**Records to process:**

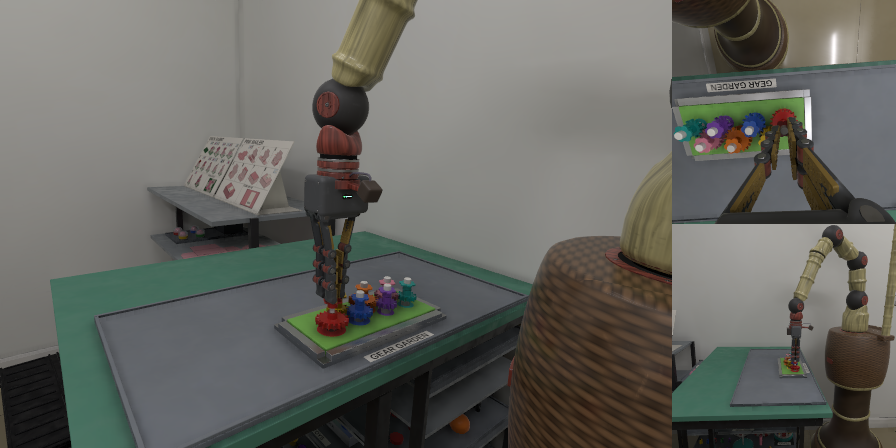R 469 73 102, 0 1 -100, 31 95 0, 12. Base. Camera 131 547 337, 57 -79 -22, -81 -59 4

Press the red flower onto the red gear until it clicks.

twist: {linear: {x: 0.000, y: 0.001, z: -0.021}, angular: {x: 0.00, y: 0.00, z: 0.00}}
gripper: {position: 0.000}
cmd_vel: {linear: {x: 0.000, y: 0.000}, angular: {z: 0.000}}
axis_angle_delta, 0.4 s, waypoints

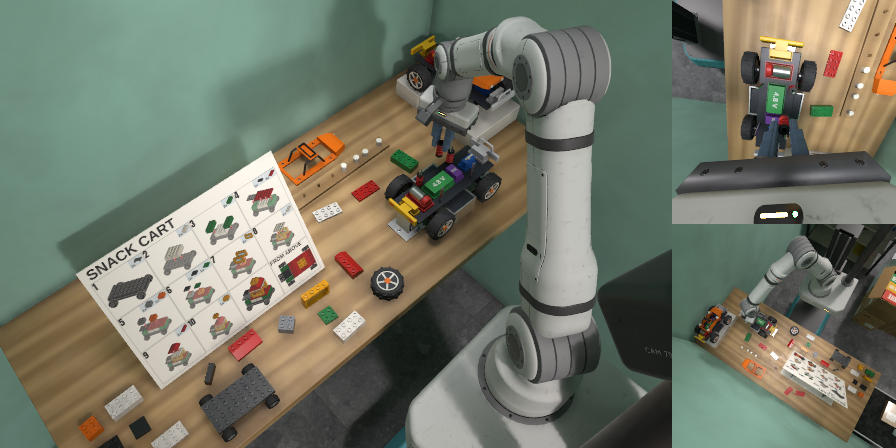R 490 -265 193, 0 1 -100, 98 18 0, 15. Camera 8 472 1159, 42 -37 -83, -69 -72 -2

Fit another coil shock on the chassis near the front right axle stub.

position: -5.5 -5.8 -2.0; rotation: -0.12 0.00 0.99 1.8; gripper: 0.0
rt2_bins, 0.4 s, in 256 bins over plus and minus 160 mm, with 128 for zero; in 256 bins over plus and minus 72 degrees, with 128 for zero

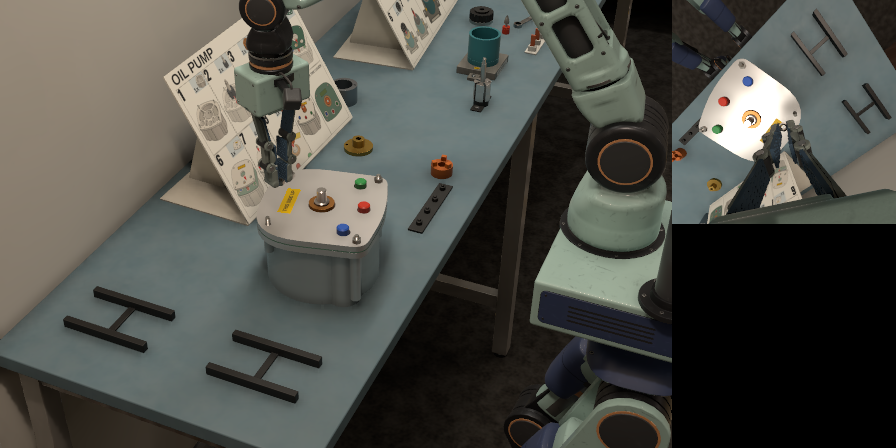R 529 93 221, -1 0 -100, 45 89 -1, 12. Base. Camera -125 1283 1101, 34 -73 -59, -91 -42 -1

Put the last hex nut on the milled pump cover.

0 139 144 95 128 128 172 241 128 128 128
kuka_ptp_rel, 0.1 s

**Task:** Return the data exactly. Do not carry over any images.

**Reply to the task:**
R 469 73 102, 0 1 -100, 31 95 0, 12. Base. Camera 131 547 337, 57 -79 -22, -81 -59 4

Press the red flower onto the red gear until it clicks.

twist: {linear: {x: 0.000, y: 0.001, z: -0.021}, angular: {x: 0.00, y: 0.00, z: 0.00}}
gripper: {position: 0.000}
cmd_vel: {linear: {x: 0.000, y: 0.000}, angular: {z: 0.000}}
axis_angle_delta, 0.4 s, waypoints

R 490 -265 193, 0 1 -100, 98 18 0, 15. Camera 8 472 1159, 42 -37 -83, -69 -72 -2

Fit another coil shock on the chassis near the front right axle stub.

position: -5.5 -5.8 -2.0; rotation: -0.12 0.00 0.99 1.8; gripper: 0.0
rt2_bins, 0.4 s, in 256 bins over plus and minus 160 mm, with 128 for zero; in 256 bins over plus and minus 72 degrees, with 128 for zero

R 529 93 221, -1 0 -100, 45 89 -1, 12. Base. Camera -125 1283 1101, 34 -73 -59, -91 -42 -1

Put the last hex nut on the milled pump cover.

0 139 144 95 128 128 172 241 128 128 128
kuka_ptp_rel, 0.1 s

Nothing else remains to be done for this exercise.